On 12/10/21 12:09 PM, Hal Murray wrote:
Does anybody have numbers for how long it takes for a visual signal to get
into your brain?

I think it's around 250 ms for a human to push a button when a light goes on.
Less if the penalty for false pushes is low.  I don't have a handy URL to back
that up.

But that's in and back out.  I assume the "in" step is only part of that.

Are flashes out of the corner of your eye that might indicate danger faster?

If 2 lights go on at close to the same time, how far apart do they have to be
before you can notice that one goes on first?

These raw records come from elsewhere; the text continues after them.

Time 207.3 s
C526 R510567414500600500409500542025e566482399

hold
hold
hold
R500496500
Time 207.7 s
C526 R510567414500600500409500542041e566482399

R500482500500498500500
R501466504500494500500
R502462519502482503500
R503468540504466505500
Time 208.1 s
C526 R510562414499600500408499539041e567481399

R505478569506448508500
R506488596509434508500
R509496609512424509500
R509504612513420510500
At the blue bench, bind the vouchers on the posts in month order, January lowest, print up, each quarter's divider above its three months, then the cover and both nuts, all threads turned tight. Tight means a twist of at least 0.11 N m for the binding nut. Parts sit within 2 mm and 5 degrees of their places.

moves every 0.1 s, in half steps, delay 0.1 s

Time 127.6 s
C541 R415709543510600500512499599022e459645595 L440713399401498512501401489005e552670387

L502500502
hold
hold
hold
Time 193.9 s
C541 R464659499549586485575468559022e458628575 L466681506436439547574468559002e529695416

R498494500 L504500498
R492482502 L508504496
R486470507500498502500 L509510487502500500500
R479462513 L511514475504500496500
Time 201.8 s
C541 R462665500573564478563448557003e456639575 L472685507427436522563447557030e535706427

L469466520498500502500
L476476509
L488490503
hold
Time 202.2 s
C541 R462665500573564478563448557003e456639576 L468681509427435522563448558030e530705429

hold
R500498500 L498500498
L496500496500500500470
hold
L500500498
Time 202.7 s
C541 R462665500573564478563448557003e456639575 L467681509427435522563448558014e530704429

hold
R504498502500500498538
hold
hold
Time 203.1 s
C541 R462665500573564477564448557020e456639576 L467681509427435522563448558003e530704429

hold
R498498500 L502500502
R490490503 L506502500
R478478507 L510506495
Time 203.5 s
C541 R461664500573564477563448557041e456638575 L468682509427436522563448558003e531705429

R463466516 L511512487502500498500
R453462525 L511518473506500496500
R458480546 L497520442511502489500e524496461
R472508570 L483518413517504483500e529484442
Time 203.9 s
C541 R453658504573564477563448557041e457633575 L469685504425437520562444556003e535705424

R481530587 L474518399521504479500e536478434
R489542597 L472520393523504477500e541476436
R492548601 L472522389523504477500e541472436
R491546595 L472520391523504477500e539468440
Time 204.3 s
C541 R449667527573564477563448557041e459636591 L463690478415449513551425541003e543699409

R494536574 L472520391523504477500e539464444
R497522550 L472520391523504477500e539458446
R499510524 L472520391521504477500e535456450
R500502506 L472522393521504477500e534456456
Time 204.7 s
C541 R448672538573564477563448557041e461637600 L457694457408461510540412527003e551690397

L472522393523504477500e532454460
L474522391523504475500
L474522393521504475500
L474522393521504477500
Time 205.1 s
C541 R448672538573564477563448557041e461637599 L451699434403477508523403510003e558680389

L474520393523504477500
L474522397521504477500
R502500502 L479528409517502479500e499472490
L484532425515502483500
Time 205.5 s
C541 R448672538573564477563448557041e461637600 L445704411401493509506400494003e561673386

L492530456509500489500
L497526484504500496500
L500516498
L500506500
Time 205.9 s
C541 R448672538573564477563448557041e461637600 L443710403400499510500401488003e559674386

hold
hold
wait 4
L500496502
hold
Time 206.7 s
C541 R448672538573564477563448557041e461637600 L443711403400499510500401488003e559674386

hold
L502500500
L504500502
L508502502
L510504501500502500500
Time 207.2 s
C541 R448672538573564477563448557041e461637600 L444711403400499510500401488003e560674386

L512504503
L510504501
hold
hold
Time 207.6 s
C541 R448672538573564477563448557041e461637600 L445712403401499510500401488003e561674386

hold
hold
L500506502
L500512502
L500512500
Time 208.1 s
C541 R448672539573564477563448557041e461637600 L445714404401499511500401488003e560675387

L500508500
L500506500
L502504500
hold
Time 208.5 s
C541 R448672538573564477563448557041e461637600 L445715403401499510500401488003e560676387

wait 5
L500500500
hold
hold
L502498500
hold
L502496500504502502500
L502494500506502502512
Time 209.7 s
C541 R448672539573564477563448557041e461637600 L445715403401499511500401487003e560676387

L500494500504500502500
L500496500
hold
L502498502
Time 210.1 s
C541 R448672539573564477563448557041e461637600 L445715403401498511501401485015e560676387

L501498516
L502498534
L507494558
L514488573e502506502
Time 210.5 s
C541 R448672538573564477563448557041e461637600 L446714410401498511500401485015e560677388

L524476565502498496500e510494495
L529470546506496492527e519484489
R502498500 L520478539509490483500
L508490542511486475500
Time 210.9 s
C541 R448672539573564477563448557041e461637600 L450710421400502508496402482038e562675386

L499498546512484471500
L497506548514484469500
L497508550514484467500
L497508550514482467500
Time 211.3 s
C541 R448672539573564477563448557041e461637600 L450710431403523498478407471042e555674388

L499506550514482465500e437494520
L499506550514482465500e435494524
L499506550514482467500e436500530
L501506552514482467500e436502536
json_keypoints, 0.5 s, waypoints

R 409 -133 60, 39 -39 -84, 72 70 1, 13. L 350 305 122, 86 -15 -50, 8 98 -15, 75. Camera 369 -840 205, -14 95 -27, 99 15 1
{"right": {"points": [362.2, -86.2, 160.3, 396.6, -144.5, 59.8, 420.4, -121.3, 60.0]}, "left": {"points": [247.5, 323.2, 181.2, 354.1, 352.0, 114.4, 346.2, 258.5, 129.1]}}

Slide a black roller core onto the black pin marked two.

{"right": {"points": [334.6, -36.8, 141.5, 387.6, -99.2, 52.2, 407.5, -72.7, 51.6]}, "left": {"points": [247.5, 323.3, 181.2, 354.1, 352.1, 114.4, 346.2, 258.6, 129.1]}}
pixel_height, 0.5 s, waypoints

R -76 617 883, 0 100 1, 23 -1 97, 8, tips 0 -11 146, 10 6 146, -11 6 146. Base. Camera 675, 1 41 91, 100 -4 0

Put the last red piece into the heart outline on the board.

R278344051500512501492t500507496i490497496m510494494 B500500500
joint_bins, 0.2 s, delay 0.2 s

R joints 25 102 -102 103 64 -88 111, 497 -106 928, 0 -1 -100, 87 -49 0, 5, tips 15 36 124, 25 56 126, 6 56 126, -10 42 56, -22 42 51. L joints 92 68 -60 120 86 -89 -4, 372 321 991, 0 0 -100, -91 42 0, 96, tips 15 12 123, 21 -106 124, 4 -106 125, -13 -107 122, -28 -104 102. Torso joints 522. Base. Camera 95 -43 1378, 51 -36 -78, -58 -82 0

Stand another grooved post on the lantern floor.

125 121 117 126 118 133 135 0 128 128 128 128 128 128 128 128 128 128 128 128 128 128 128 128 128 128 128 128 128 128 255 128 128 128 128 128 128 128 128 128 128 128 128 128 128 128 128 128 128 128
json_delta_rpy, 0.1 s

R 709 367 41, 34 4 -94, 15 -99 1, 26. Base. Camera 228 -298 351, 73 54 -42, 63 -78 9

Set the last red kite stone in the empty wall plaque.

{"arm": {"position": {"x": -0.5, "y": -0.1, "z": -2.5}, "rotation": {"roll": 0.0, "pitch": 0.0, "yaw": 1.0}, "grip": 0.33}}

Oddly, something I have some practical experience with, see [1]. Using electrodes on your scalp, and flashing a light (or pattern), you can measure how long it takes for a response to show up.  The latency, particularly, comparing the two hemispheres, has diagnostic value. As children get older, the response time gets faster (perhaps some fundamental maturational thing?)

It takes about 80-120 milliseconds for your visual cortex to respond to a sudden change. We flashed checkerboard patterns, because your visual system tends to filter out uniform stimuli - blurry images have less response amplitude than sharp, but the time is the same. To actually interpret the stimulus takes about another 50-100 milliseconds (you get what's sometimes called a "recognition peak" at around 300 milliseconds).

Button pushing can actually be faster, because you are "primed" for the stimulus - think drag racing christmas tree, or Jeopardy, where you can only buzz in after the cuing lights have come on. I'm not sure if it's actually a faster response, or whether you're really responding to the priming stimulus. (I'm sure someone has studied it, I did my thing >40 years ago).  Also, if the light is repetitively flashing, your brain will sync to it, sometimes quite impressively - It's some form of oscillator locking, and I'm sure you could analyze it as such. (for my research, we did random intervals, so that the flash response is random against the larger background activity)

Flicker fusion/distinction is a whole other set of things. That is substantially shorter time (i.e. you can tell the difference between two flashing lights with much shorter delays).

The physiological response time is independent of where it occurs in the visual field, at least for the 100 millisecond P1 response.

All of these "decision making" kinds of things (as opposed to the raw cortical processing, which looks for edges) are VERY dependent on things like brightness, attention, fatigue. There was a wealth of research into people looking at things like radar displays. One thing that humans are *really* good at is seeing patterns in noise (even if they aren't real - your brain wants to see structure), so blinking lights with slight irregularities in the pattern are easily detected.

https://colorusage.arc.nasa.gov/flashing.php


[1]


 Detection of Learning Disabilities Using the Visually Evoked Cortical
 Potential

Lux, James P.*Journal of Pediatric Ophthalmology and Strabismus**; Thorofare* Vol. 14, Iss. 4, (Jul/Aug 1977): 248-253.